The UK government through the Department for International Development (DFID) is working to rapidly reorganise and scale-up aid programmes on the COVID19 response in Zimbabwe by supporting partners with £35.4 million (US$43.6 million).
By Phyllis Mbanje
The funds will go towards provision of medical supplies, infection prevention and control, broadcast messaging, child support, psycho-social support for front-line workers, WASH facilities and humanitarian aid to help mitigate the crisis on the poorest and most vulnerable across the country.
Head of DFID Zimbabwe, Cate Turton said, ”We are working with our partners to rapidly reorganise and scale-up our UK Aid programmes to support the COVID-19 response in Zimbabwe and urge others to as well.
“Our priority is to reach the most vulnerable communities and those most in need and to also reduce the risk and impact of COVID19. I’d like to say a huge thanks to our partners and especially front-line humanitarian workers who continue to deliver despite facing many challenges. We urge all actors to abide by the humanitarian principles of humanity, impartiality, neutrality and independence,”said Turton.
Through its humanitarian programme the UK is currently supporting 570,000 beneficiaries throughout Zimbabwe and has vowed to continue to provide emergency humanitarian aid and cash transfers to the poorest and most vulnerable communities in the country.
They will also ensure the safety of their beneficiaries by increasing distribution points in order to minimise large gatherings and adhering to good hygiene practices and social distancing rules.

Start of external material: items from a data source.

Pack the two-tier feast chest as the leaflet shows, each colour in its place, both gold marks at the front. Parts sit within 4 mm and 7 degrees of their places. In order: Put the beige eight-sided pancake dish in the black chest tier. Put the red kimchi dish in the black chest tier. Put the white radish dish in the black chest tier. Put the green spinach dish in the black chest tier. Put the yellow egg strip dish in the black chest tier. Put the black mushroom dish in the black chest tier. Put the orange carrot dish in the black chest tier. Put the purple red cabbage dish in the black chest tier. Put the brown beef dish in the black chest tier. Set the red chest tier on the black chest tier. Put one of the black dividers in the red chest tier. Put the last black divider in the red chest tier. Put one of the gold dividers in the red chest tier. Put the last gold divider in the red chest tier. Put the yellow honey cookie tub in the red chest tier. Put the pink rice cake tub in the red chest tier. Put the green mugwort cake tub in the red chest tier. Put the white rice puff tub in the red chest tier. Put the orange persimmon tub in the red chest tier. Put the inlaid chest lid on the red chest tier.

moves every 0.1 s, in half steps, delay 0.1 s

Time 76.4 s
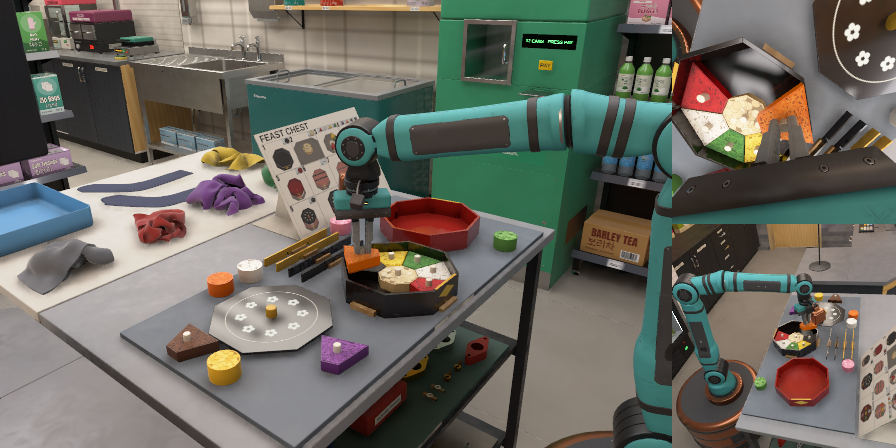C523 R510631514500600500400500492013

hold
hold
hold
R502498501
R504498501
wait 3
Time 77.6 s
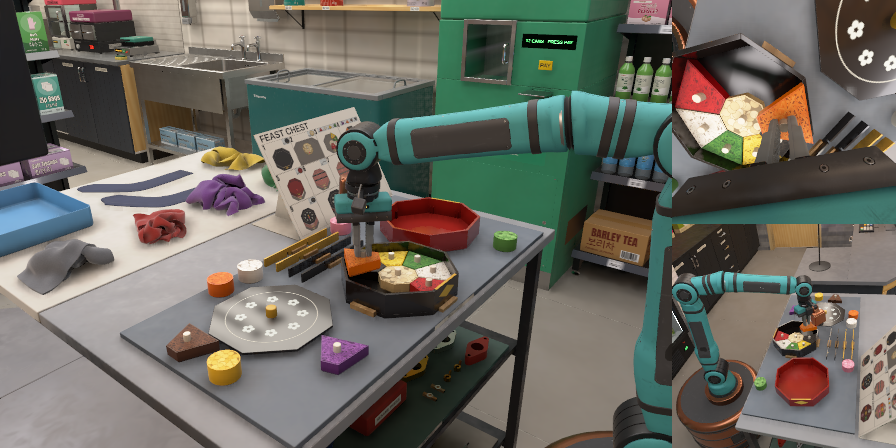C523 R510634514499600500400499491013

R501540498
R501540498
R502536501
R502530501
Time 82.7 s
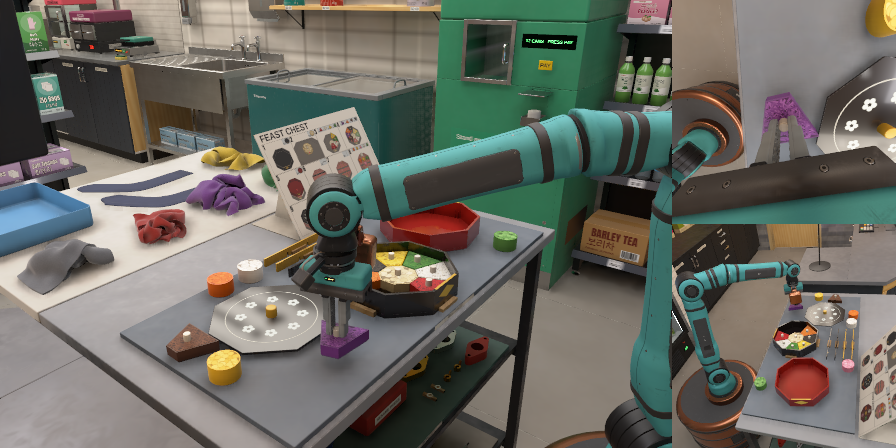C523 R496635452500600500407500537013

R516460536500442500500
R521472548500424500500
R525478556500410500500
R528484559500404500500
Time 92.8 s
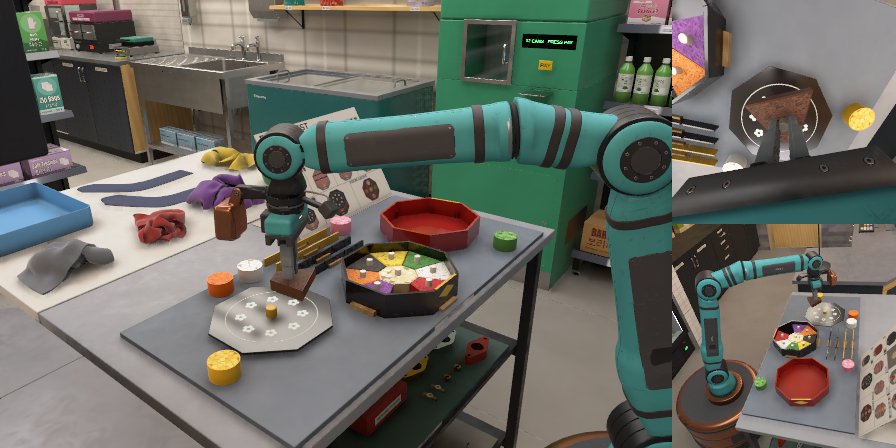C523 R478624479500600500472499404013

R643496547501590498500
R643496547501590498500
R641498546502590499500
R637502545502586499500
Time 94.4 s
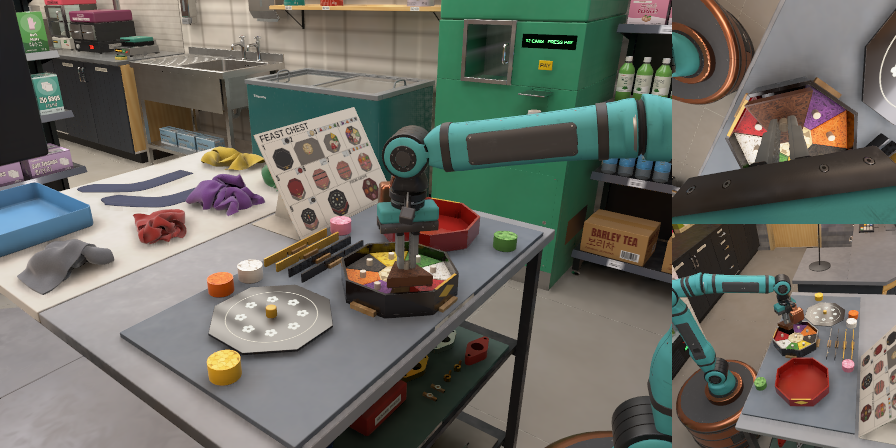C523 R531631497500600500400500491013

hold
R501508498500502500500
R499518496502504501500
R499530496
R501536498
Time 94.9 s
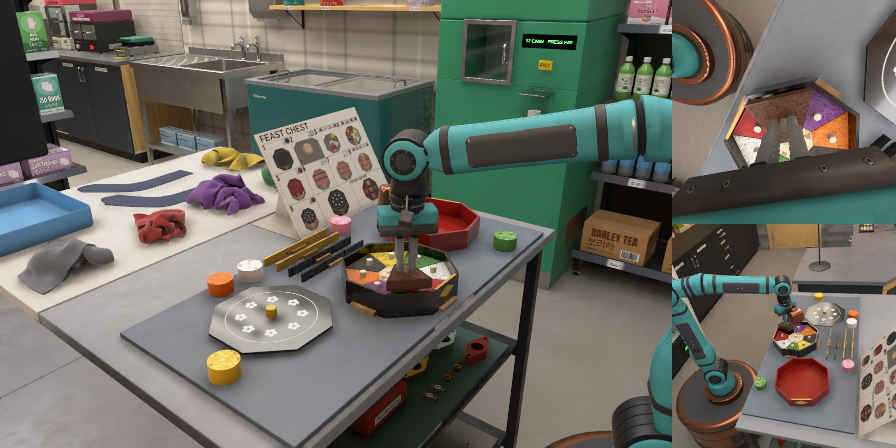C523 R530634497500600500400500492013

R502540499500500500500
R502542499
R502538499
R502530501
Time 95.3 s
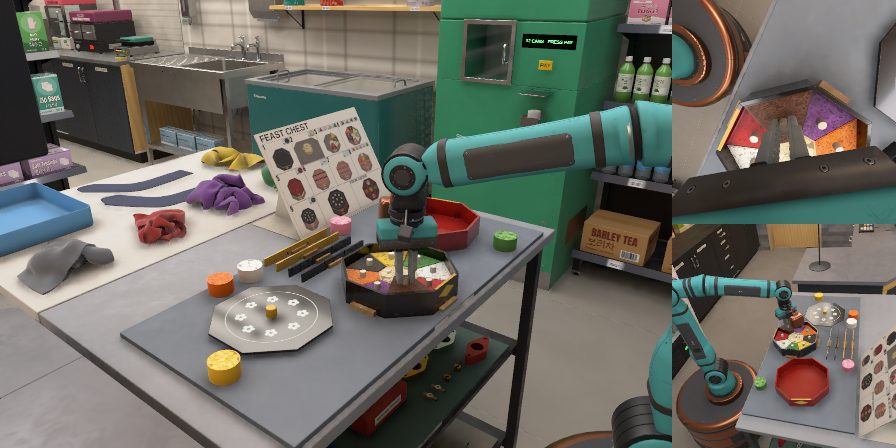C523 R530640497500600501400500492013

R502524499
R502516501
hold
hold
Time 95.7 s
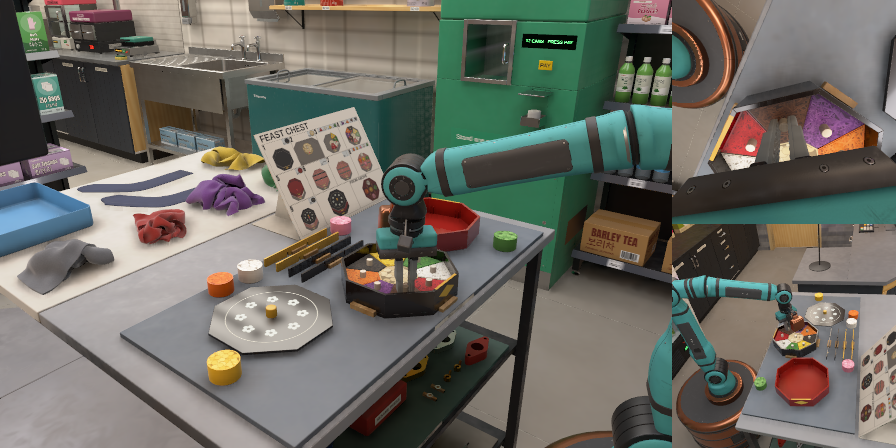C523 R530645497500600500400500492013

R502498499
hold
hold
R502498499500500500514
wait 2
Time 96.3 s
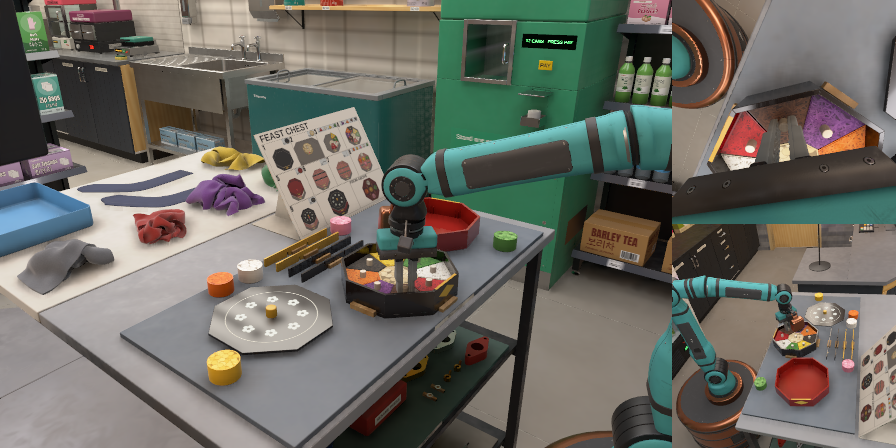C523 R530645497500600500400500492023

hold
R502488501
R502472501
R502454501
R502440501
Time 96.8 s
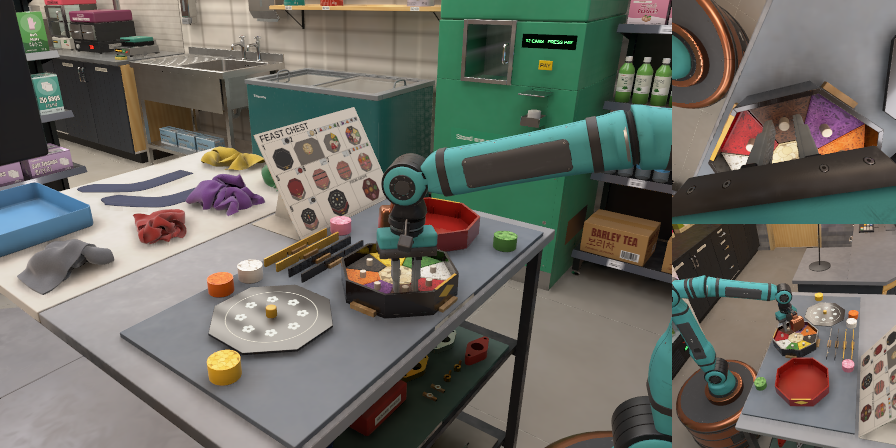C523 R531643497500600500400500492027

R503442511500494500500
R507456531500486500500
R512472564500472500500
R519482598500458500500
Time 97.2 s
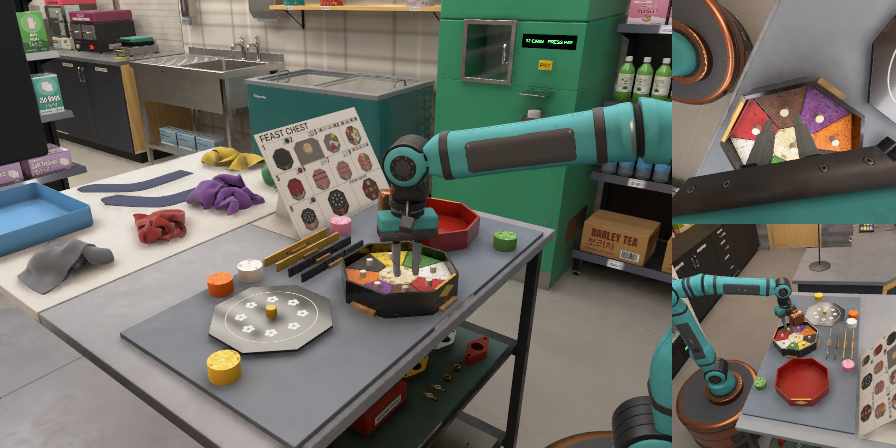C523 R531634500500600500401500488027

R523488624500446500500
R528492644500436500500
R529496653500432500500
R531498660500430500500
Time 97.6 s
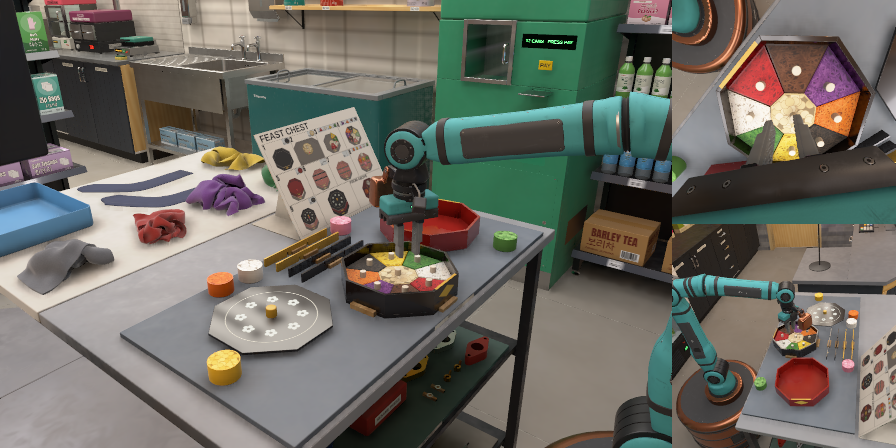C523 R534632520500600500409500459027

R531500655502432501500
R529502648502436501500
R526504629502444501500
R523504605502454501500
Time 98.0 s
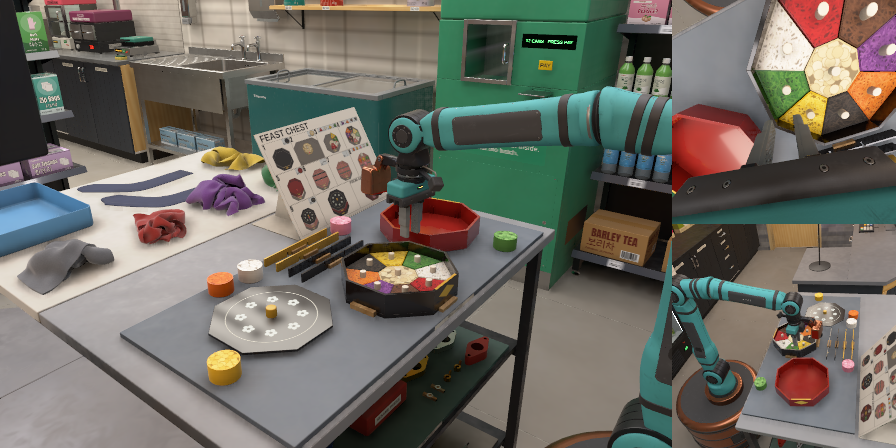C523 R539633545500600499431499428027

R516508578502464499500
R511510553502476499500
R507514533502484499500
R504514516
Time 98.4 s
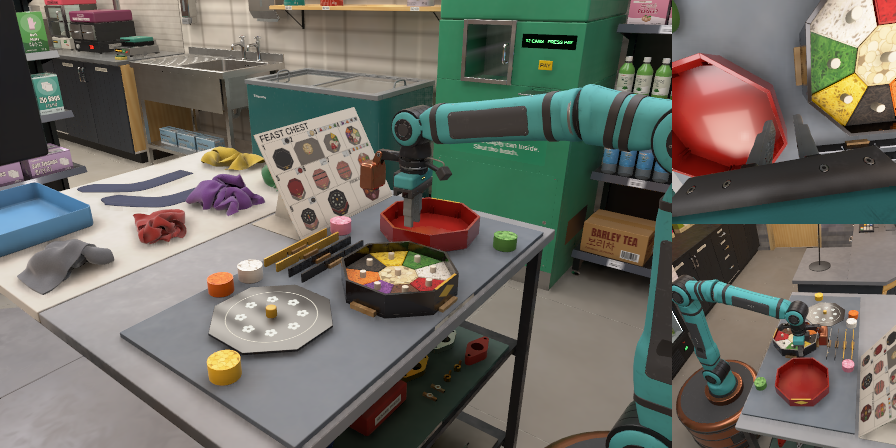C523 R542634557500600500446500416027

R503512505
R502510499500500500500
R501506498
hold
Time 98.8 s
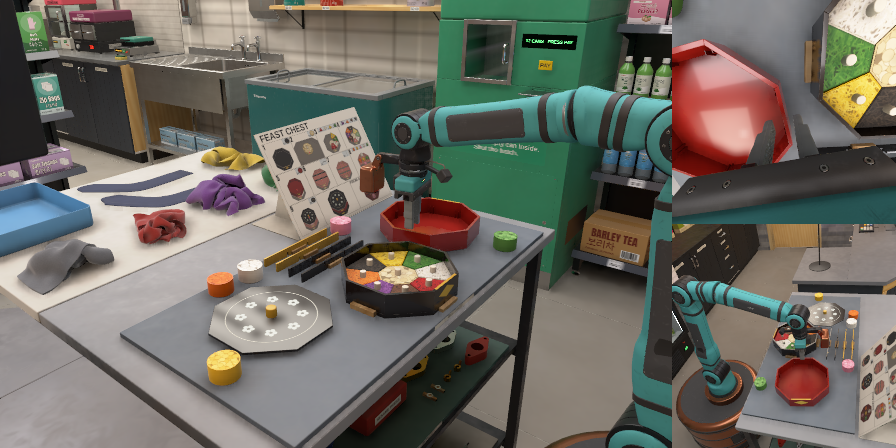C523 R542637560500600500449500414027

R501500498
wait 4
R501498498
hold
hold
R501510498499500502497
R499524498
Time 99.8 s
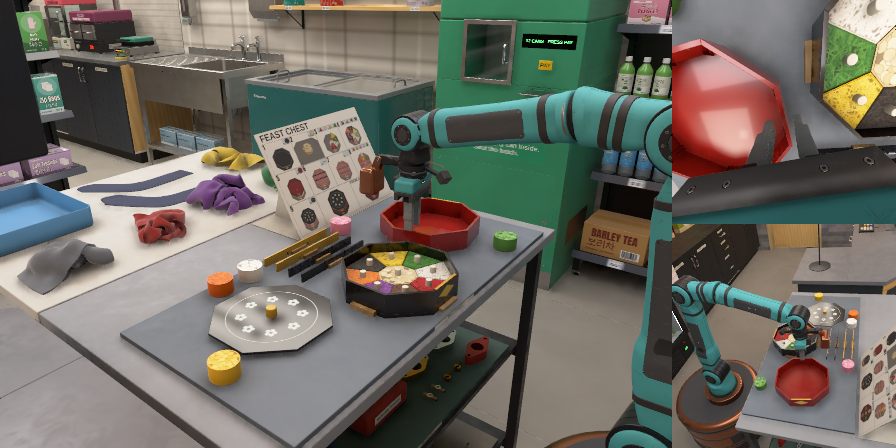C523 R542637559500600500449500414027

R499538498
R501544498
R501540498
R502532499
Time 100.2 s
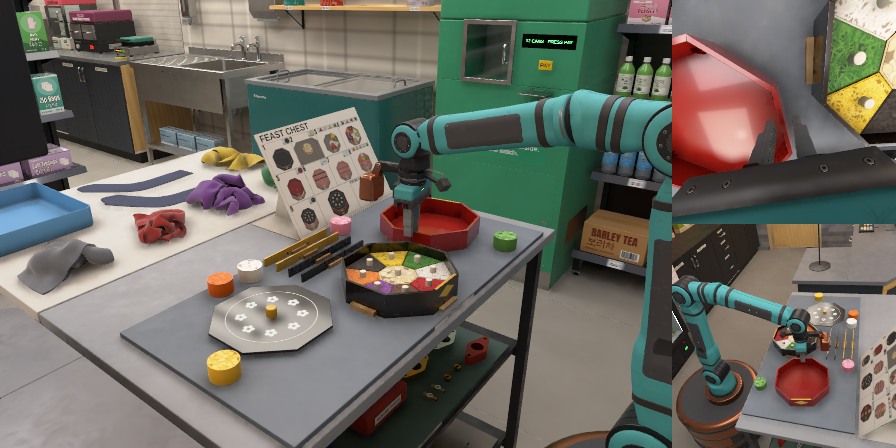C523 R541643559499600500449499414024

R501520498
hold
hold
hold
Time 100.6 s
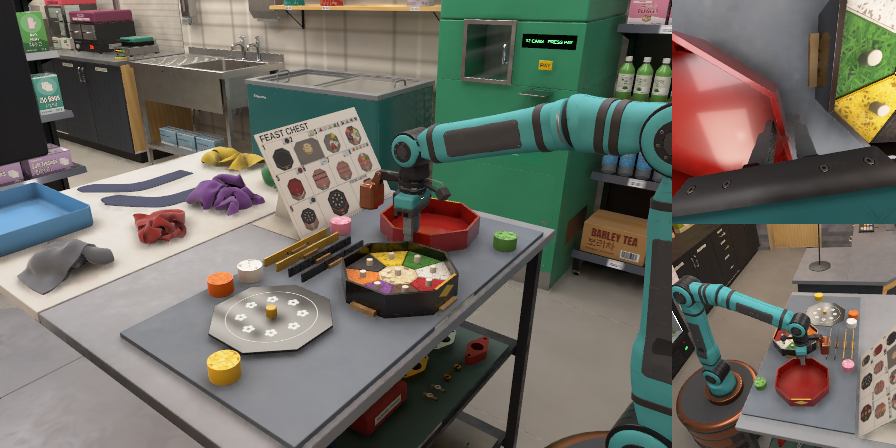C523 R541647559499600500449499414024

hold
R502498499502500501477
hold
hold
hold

All UK Aid money in Zimbabwe is channelled through trusted partners like UNICEF, WHO, UNDP and WFP.
TheUK government continues to monitor the situation closely and urgently looking at what further support to provide through its partners on the ground.
The UK is committed to fighting COVID-19 not only at home in the UK but across the world.
So far the UK has pledged £544 million to support vaccine and treatments research, protecting fragile economies and helping organisations like the World Health Organisation (WHO) and UNICEF to slow the spread of the disease.